[
https://issues.apache.org/jira/browse/CASSANDRA-4894?page=com.atlassian.jira.plugin.system.issuetabpanels:all-tabpanel
]
Yuki Morishita updated CASSANDRA-4894:
--------------------------------------
Attachment: 4894-1.2.txt
Patch attached to track count per number of merged rows.
For logging counters, I just append dump of counters to the end of compaction
log.
{code}
INFO [CompactionExecutor:1] 2012-12-17 15:22:53,528 CompactionTask.java (line
238) Compacted to
[/Users/yuki/.ccm/1.2/node1/data/system/local/system-local-ia-18-Data.db,].

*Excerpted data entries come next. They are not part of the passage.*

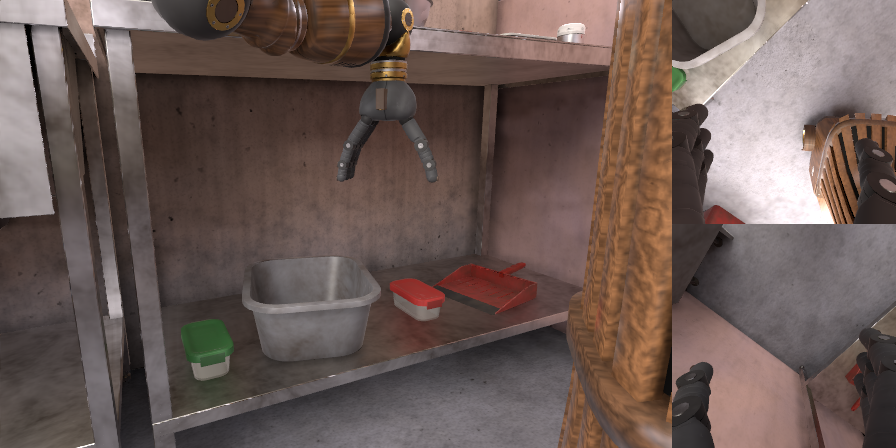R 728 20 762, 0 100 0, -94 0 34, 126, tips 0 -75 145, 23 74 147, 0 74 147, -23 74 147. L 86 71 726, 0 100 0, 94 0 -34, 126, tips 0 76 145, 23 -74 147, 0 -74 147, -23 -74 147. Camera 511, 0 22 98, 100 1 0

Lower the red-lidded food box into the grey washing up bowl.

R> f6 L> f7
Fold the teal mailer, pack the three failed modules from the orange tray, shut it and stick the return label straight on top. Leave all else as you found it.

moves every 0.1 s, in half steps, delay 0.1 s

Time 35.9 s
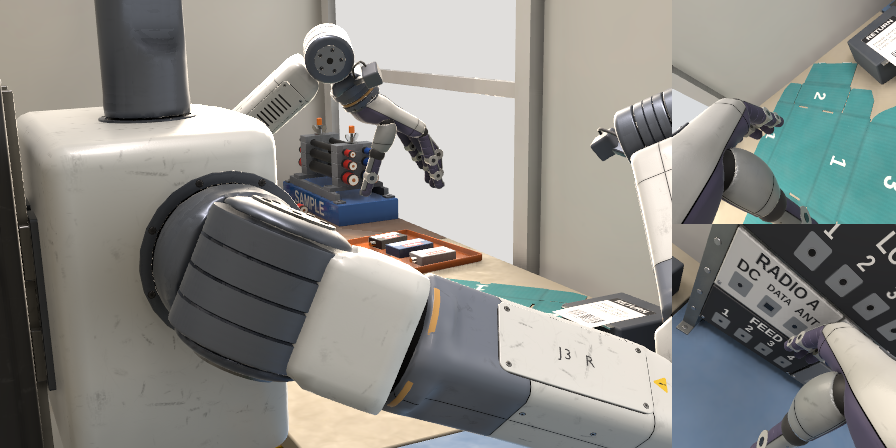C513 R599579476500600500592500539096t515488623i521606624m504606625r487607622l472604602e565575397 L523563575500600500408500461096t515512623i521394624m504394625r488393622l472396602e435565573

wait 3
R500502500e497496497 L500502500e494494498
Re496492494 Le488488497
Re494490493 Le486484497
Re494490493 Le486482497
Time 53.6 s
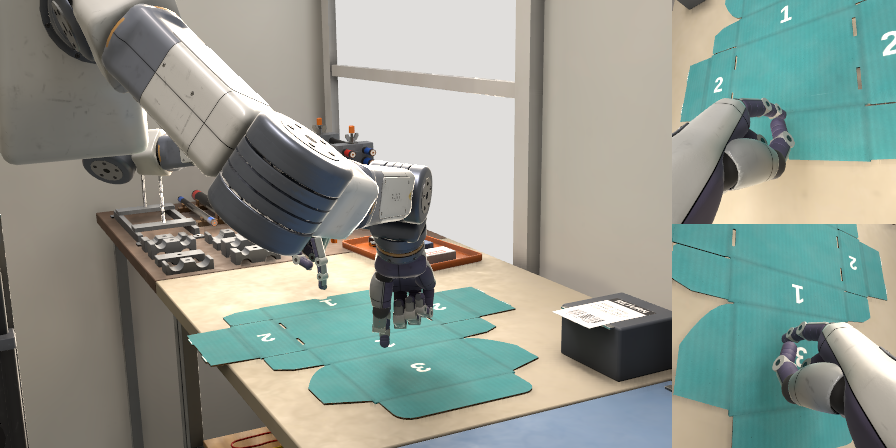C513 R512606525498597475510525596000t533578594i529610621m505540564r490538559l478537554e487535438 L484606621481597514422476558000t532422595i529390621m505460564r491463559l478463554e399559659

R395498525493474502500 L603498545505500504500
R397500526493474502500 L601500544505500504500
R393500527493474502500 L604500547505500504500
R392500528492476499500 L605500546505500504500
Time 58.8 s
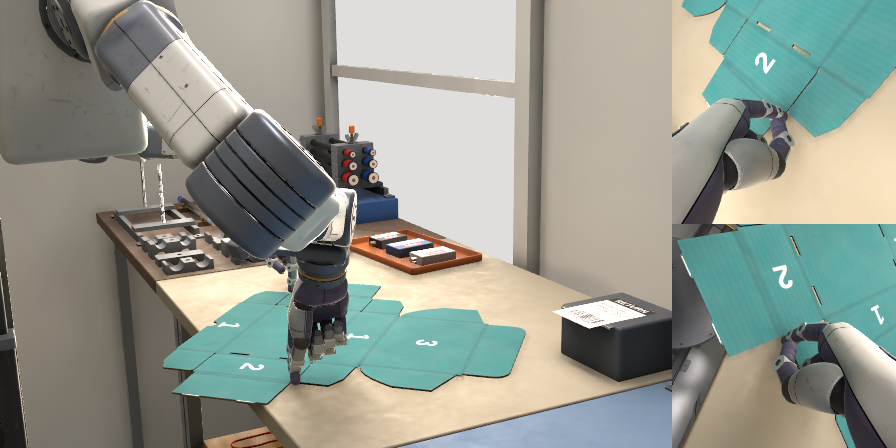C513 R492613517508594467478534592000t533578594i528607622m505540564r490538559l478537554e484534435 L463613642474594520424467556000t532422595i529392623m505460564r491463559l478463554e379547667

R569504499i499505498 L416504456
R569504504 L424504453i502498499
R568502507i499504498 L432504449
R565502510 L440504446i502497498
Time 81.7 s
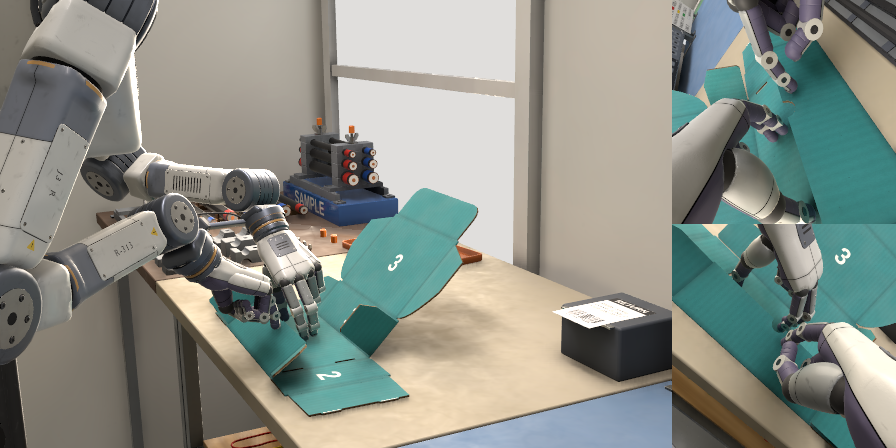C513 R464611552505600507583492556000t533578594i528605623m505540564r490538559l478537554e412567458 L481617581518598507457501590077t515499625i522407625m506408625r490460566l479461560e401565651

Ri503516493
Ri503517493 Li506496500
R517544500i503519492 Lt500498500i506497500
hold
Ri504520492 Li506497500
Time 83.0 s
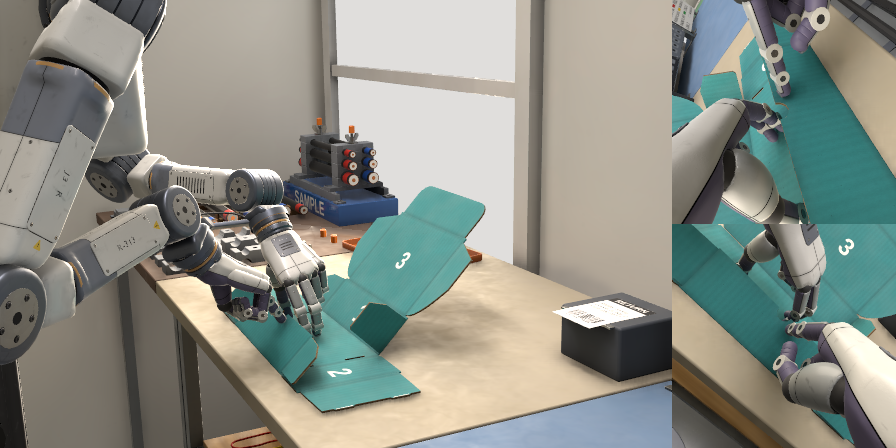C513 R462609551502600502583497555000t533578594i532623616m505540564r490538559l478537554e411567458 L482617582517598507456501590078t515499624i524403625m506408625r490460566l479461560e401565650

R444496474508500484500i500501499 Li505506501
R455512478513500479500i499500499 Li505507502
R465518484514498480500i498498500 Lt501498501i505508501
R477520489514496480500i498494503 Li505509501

957 to 629 (~65% of original) bytes for 1 keys at 0.017139MB/s. Time: 35ms.
Merged row stats: [0, 0, 0, 1].
{code}
'Merged row stats' part is newly added one. If there is better format, please
let me know.
> log number of combined/merged rows during a compaction
> ------------------------------------------------------
>
> Key: CASSANDRA-4894
> URL: https://issues.apache.org/jira/browse/CASSANDRA-4894
> Project: Cassandra
> Issue Type: Improvement
> Components: Core
> Reporter: Matthew F. Dennis
> Assignee: Yuki Morishita
> Priority: Minor
> Fix For: 1.2.1
>
> Attachments: 4894-1.2.txt
>
>
> we already log some details about compactions but it would be useful to know
> how many rows were merged (resulting in "useful" work) and how many were
> unique (representing "wasted work").
> the simple approach requires two additional counters (one for unique rows,
> one for merged rows). As the merge join is progressing if two or more rows
> are combined, tick the joined counter. If a row is simply copied tick the
> unique counter.
> a more complete solution would be to keep a separate count for each number of
> merges. This would require number_of_files_being_merged counters. If no
> rows were merged, tick counters[0], if two rows were merged tick counters[1]
> and so on
--
This message is automatically generated by JIRA.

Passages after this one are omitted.